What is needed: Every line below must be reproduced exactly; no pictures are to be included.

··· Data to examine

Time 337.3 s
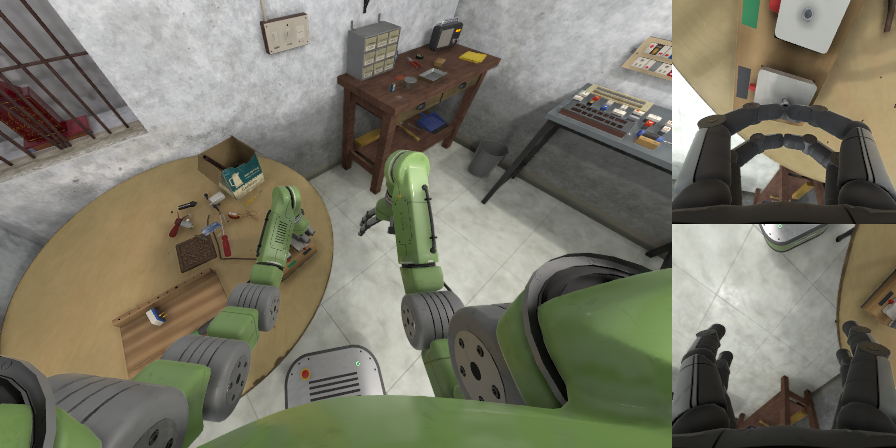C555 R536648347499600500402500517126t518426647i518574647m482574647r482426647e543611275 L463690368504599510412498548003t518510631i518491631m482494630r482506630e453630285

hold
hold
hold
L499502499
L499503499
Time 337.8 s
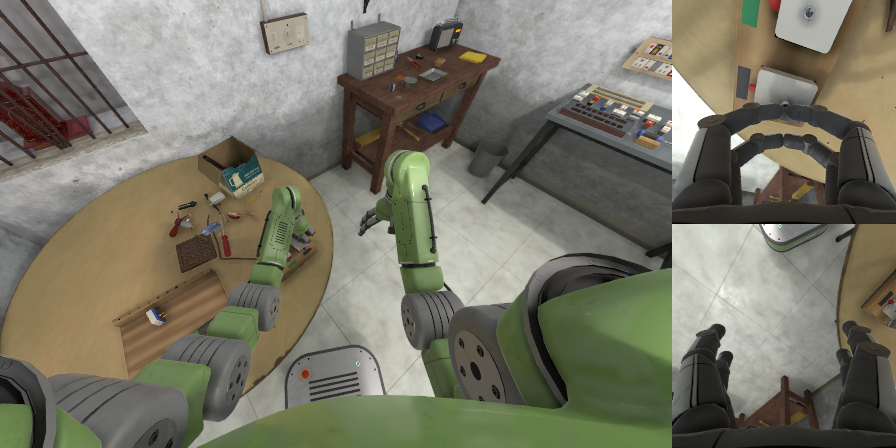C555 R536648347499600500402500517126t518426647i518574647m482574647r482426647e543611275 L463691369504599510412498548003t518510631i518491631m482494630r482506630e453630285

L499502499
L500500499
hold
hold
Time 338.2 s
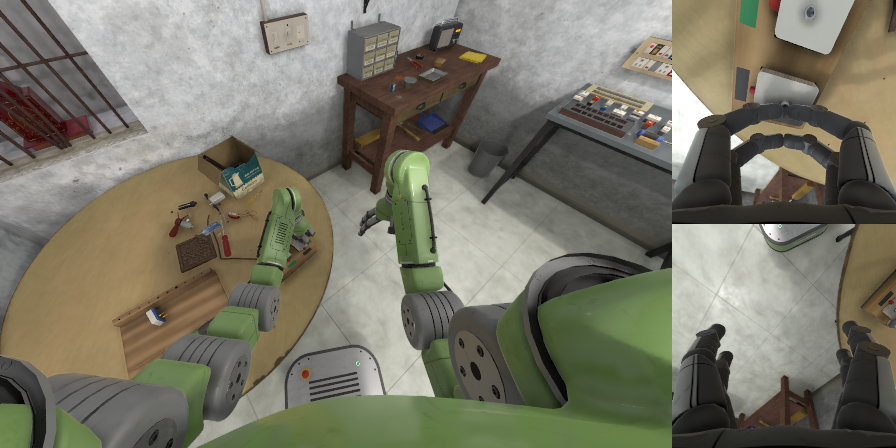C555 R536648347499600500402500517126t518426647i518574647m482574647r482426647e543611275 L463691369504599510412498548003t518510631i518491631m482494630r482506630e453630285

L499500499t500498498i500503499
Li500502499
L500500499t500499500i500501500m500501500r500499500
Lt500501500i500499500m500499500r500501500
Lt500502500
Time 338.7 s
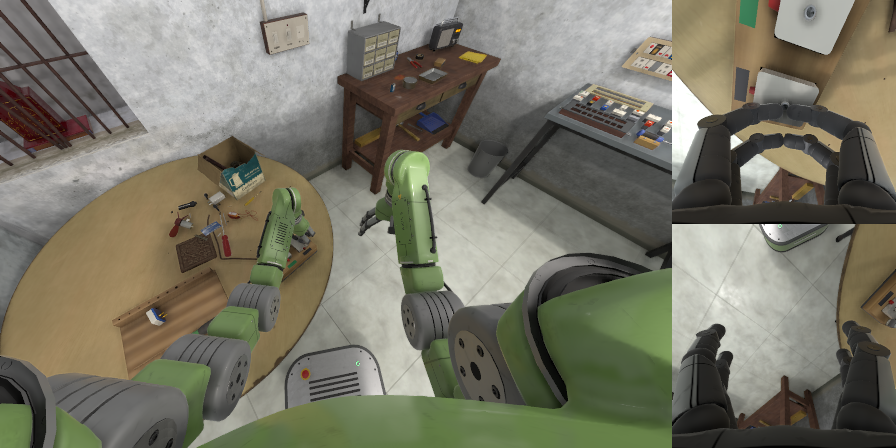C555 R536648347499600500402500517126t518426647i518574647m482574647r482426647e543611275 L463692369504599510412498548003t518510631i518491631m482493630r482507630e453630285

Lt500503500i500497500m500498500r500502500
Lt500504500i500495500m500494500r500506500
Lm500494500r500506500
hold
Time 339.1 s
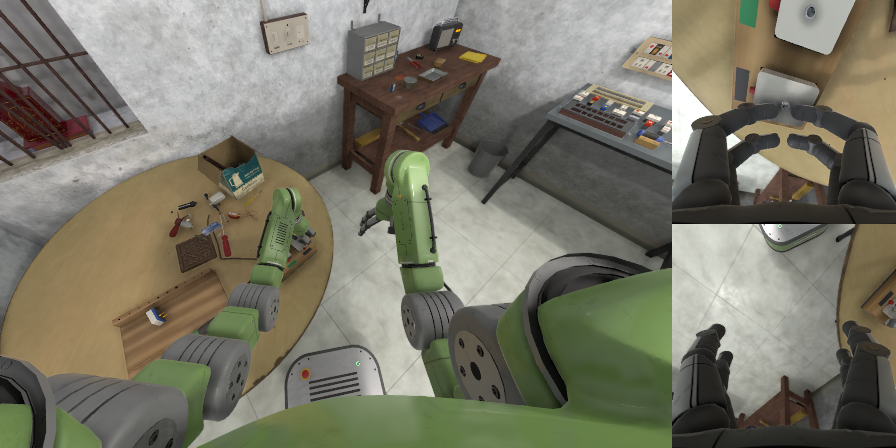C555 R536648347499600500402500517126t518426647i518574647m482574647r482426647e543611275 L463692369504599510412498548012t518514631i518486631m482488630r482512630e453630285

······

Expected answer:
Time 337.3 s
C555 R536648347499600500402500517126t518426647i518574647m482574647r482426647e543611275 L463690368504599510412498548003t518510631i518491631m482494630r482506630e453630285

hold
hold
hold
L499502499
L499503499
Time 337.8 s
C555 R536648347499600500402500517126t518426647i518574647m482574647r482426647e543611275 L463691369504599510412498548003t518510631i518491631m482494630r482506630e453630285

L499502499
L500500499
hold
hold
Time 338.2 s
C555 R536648347499600500402500517126t518426647i518574647m482574647r482426647e543611275 L463691369504599510412498548003t518510631i518491631m482494630r482506630e453630285

L499500499t500498498i500503499
Li500502499
L500500499t500499500i500501500m500501500r500499500
Lt500501500i500499500m500499500r500501500
Lt500502500
Time 338.7 s
C555 R536648347499600500402500517126t518426647i518574647m482574647r482426647e543611275 L463692369504599510412498548003t518510631i518491631m482493630r482507630e453630285

Lt500503500i500497500m500498500r500502500
Lt500504500i500495500m500494500r500506500
Lm500494500r500506500
hold
Time 339.1 s
C555 R536648347499600500402500517126t518426647i518574647m482574647r482426647e543611275 L463692369504599510412498548012t518514631i518486631m482488630r482512630e453630285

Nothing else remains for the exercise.